4. O vírus passou ainda o atestado que faltava no crime cometido no Brasil, especialmente nos últimos tempos, contra a pesquisa básica e o apoio à Ciência. Aliás, pior: o Coronavírus mostrou um Brasil, minoritário mas poderoso, que desdenha da Ciência. E nos deixou mundialmente ridicularizados como sociedade com um Presidente na contramão do bom senso e do que é comprovado pela inteligência científica. Tudo para ganhar, de forma provavelmente inútil para fins eleitorais, uma certidão de defensor de empregos.

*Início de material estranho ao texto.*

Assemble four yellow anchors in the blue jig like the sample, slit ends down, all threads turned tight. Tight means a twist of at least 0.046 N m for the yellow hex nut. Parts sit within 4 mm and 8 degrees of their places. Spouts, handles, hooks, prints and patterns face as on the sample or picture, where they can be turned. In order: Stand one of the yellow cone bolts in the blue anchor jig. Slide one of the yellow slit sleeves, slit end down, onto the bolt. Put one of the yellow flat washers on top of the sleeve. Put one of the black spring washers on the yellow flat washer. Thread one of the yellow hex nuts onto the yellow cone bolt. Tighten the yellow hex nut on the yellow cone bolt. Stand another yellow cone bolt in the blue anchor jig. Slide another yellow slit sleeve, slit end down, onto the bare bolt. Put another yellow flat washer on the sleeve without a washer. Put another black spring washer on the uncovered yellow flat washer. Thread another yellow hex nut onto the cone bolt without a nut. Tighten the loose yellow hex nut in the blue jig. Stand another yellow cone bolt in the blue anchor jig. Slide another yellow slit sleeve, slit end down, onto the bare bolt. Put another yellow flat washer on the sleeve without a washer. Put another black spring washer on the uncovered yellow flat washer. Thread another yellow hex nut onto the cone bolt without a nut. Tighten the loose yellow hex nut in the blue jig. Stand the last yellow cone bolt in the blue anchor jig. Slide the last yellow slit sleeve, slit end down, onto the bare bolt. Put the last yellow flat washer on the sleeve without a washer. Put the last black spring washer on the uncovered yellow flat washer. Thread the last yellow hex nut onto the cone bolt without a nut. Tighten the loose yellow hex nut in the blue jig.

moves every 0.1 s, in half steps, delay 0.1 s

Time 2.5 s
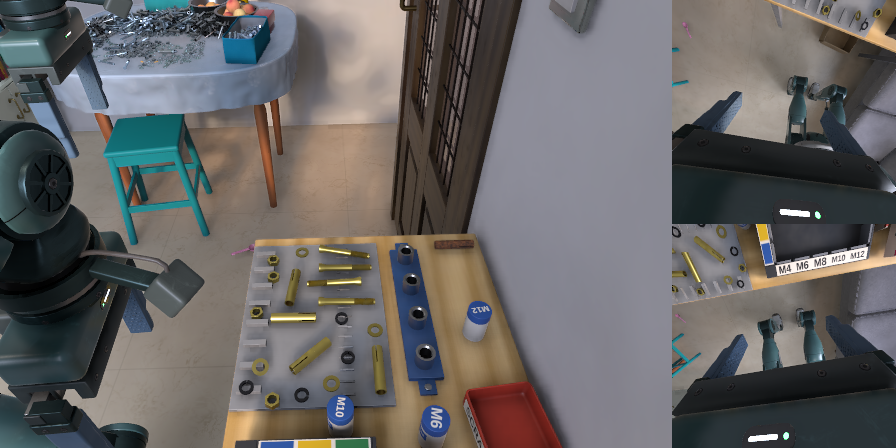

5. E, graças ao Coronavírus, veio para a primeira página da nossa vida o que teimamos em manter sob o tapete na nossa rotina: a impossibilidade de uma vida saudável ou, mesmo de enfrentamento à doenças, com a desigualdade, a miséria, o esgoto a céu aberto em que vivem a maioria dos brasileiros. 
 
6. Por último, e finalmente algo positivo, o Coronavírus mostrou a solidariedade do brasileiro. Mas também apontou como esta solidariedade ao mesmo tempo que comove pela multiplicação de iniciativas bem intencionadas corre o risco  de desperdiçar recursos pela falta de foco ou de coordenação. E, pior, pela possibilidade de que quando a miséria sair das das manchetes, a mobilização desapareça como já ocorreu após tantas outras tragédias.
 
O verdadeiro Brasil apareceu infelizmente graças ao Coronavírus. Quando ele passar, voltaremos a desconhecer a importância e as fragilidades de um sistema básico de saúde? Nossas autoridades não vão aprender nada com as irresponsabilidades ou ações meramente midiáticas que cometeram? E, em um cenário de muito maior desemprego e muito maior desigualdade, qual tapete encobrirá o tamanho de nossa miséria?
 
Como em tantas outras epidemias, a Ciência acabará encontrando vacinas e, pela força do conhecimento, eliminará esta ameaça. Mas e nós, a sociedade brasileira, quando e como buscaremos vacinas e remédios para os gravíssimos problemas que o Coronavírus mostrou?